На стенах, прибитые кривыми гвоздями, висели портреты родителей в рамках. На одной из фотографий Мама сидела на стуле полуобернувшись. На ее лице было слишком много пудры, и улыбалась она застенчивой улыбкой деревенской девушки. Рядом с ней стоял Папа. В брюках клеш, белой рубашке и косом галстуке. Костюм был ему слишком мал. Выражение его лица было тигриным, атакующим. Его сильные глаза и массивная челюсть выставились в камеру. Он смотрел в камеру так, как смотрят боксеры прежде, чем стать знаменитыми. На другой фотографии между родителями сидел я, малыш рядом со своими большими стражами. На наших лицах были улыбки застенчивой радости. Я смотрел на фотографию в нашей маленькой комнате, где чада было больше, чем света, и думал — куда же делась эта радость.

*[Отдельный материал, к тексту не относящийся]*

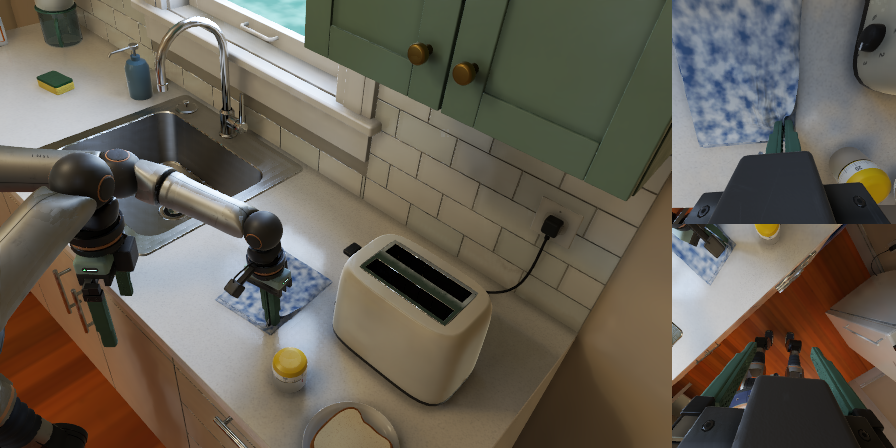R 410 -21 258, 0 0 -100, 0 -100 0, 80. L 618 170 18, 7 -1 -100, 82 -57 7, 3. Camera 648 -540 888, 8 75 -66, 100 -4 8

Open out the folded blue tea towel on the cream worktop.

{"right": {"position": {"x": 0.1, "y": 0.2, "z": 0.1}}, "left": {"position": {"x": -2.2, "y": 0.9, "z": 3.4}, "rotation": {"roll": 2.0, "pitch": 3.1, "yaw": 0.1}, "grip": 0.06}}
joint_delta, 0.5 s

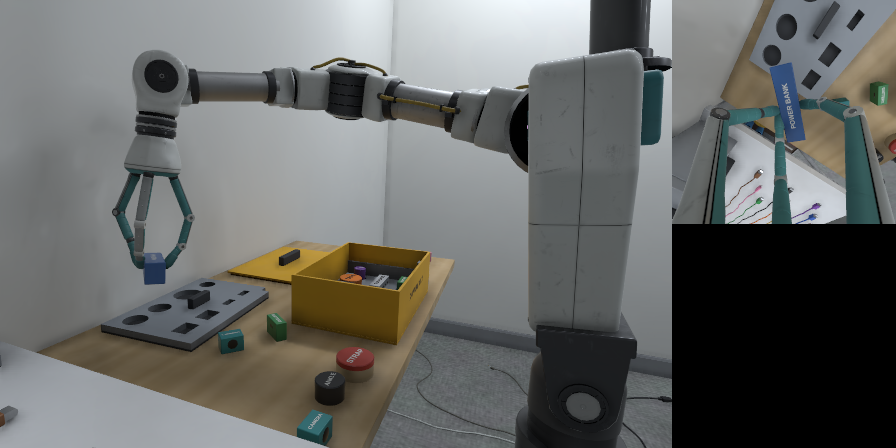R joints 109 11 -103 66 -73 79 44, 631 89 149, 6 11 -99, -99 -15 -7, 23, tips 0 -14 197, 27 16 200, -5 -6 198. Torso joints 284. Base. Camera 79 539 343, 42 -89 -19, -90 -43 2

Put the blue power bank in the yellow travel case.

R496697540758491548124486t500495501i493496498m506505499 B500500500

Я пошел искать Маму и Папу. Во дворе их не было. На кухне перед жарким слепящим огнем сидели женщины, пот капал с их лиц, их массивные руки и полуоткрытые груди мерцали в неровном свете. Я смотрел, как они жарили бобовые пироги, курицу и рыбу, и варили в котле что-то, изумительно пахнущее. Увидев меня, они заголосили в знак приветствия, и я убежал. У крыльца дома Папа рассказывал о своем тюремном опыте собравшейся толпе мужчин. Мама стояла на другой стороне дороги, болтая с пожилой женщиной. В своем повествовании Папа дошел до того места, когда стало необходимо показать, что он имеет в виду. Он спрыгнул со стула, сам чуть не лопаясь от доброго смеха, и принялся маршировать туда и сюда, с силой стуча башмаками о землю, размахивая здоровой рукой, болтая головой и выкрикивая военные приказы на семи языках. Он представлял безумного солдата, который воевал на британской войне в Бирме. Его мозг был расстроен взрывами, ночами, проведенными с трупами, и он не смел поверить, что убил столько белых мужчин. Он стал человеком, знавшим только две вещи — как маршировать и как отдавать приказы. Он целыми днями маршировал в тюрьме и ночи напролет во сне отдавал приказы. Мужчины смеялись над представлением Папы, и Папа смеялся так заразительно, что кровавое пятно на бинте на лбу стало еще шире. Но этого никто не замечал. Я вскрикнул; Папа повернулся и увидел меня. И когда он меня увидел, он резко перестал смеяться. После долгого взгляда он пошел ко мне, но я побежал через улицу в сторону Мамы. На полпути я заметил велосипедиста, который мчался на меня, яростно крутя педали. Мама закричала, я упал; велосипедист увернулся, проехав рядом с моей головой, и выругался, обернувшись. Подбежала Мама, она подняла меня, отвела обратно к домам и отдала Папе, чтобы он присмотрел за мной.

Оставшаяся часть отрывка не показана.